The time complexity of a Turing machine on an input is the number of steps before it halts. DTIME(f(n)) is the class of languages decidable in O(f(n)) steps. The class P = ∪ₖ DTIME(nᵏ) captures 'efficiently solvable' problems — those with polynomial-time algorithms. P is robust to reasonable changes in the computational model (multi-tape TMs, random-access machines), making it the standard definition of tractability. The linear speedup theorem shows that constant factors in time bounds are irrelevant for class membership.
Work through concrete examples of problems in P: sorting, graph reachability, primality testing (AKS). Then practice proving time bounds by counting TM steps or reasoning about algorithm complexity. Understand why polynomial vs. super-polynomial is the key dividing line rather than, say, linear vs. quadratic.
A Turing machine's time complexity on input x is simply the number of steps it takes before halting. To talk about complexity classes, we shift from individual inputs to languages: DTIME(f(n)) is the set of all languages that some deterministic Turing machine decides within O(f(n)) steps on every input of length n. This gives us a hierarchy — DTIME(n) ⊂ DTIME(n²) ⊂ DTIME(n³) ⊂ ... — and the class P is defined as the union of all these polynomial classes.
Why the union over *all* polynomials, rather than picking a specific one like quadratic? The answer is closure. If you run a cubic-time algorithm and then feed its output into a quadratic-time algorithm, the composition is still polynomial — but it might be degree 5 or 6, not 2 or 3. By defining P as the union over all finite-degree polynomials, we get a class that is closed under composition: any algorithm built from P-subroutines is itself in P. This composability is what makes P a natural unit for reasoning about tractable computation, not just an arbitrary choice.
The robustness of P is equally important. A polynomial-time algorithm on a single-tape Turing machine can be simulated on a multi-tape Turing machine, on a random-access machine, or on most other reasonable deterministic models, with at most polynomial overhead. The polynomial-versus-super-polynomial divide therefore does not depend on the specific machine model you choose — it is a property of the problem, not of the hardware abstraction. This is why P is used as the formal definition of "efficiently solvable" rather than something like "linear-tape TM in quadratic time."

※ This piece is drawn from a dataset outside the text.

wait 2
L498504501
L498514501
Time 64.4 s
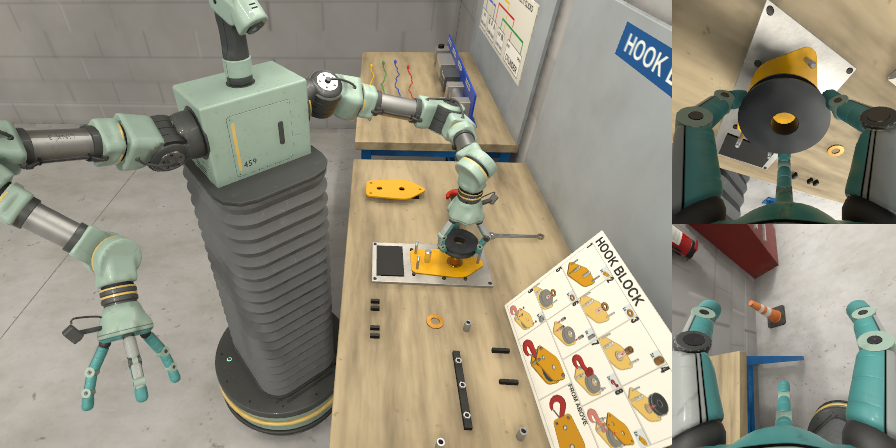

The linear speedup theorem reinforces this picture: for any c > 1, any language in DTIME(f(n)) is also in DTIME(f(n)/c). This means constant factors in time bounds are irrelevant for class membership — they wash out under rescaling. What matters for P membership is whether the growth rate is bounded by some polynomial, not the specific constants or low-degree polynomial exponent involved.

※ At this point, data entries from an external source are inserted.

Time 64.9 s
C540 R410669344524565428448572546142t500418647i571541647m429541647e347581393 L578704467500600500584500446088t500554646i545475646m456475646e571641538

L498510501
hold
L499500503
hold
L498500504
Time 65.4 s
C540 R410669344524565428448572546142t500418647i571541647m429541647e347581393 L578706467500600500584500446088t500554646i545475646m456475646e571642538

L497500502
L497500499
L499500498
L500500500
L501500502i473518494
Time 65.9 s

One critical misconception to resist: P is not "efficiently solvable in practice." An algorithm running in n^50 steps is in P but completely unusable. P is a theoretical lower bound on the possibility of tractability — if a problem is not in P, we have strong evidence it is fundamentally hard, regardless of hardware or clever implementation. If it is in P, we know tractability is possible in principle, but practical efficiency requires looking at specific exponents, average-case behavior, and constant factors that the asymptotic P definition deliberately ignores.